Next, a case where an access is made from the host during the processing of changing the redundancy will be described. ◆ During the above change process, if there is a read request from the host,
The microprocessor of the disk drive controller refers to the redundancy changing information of the redundancy change information of the read target logical data file, and refers to the change end pointer because it is being changed, and the read target logical data has already changed the redundancy. Ask if it is done or not.

If not changed, the data is read from the target drive into the data buffer and transferred to the host according to the RAID management information. ◆ If changed, according to the redundancy change information, if a physical drive is being added, read the data buffer including parity data and transfer only the data block to the host.
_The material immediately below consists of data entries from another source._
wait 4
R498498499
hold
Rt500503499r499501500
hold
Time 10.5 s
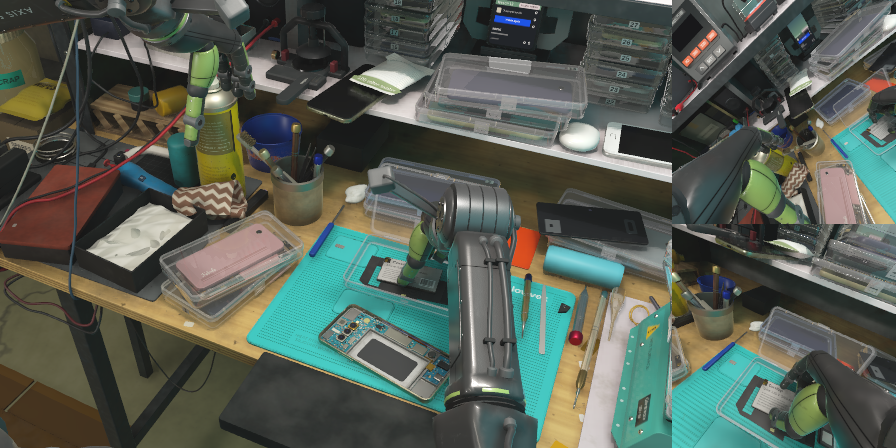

When a write request is issued from the host during the above change processing, the microprocessor of the disk drive controller refers to the redundancy changing information of the redundancy changing information of the write-targeted logical data file, and changes the information. Since it is in the middle, the change end pointer is referred to determine whether or not the logical data to be written has already been changed in redundancy. ◆ If not changed, the data is written from the data buffer to the physical drive in the target drive according to the RAID management information. ◆
If the data has been changed, the data including the parity data being added to the physical drive is written from the data buffer to the physical drive according to the redundancy change information.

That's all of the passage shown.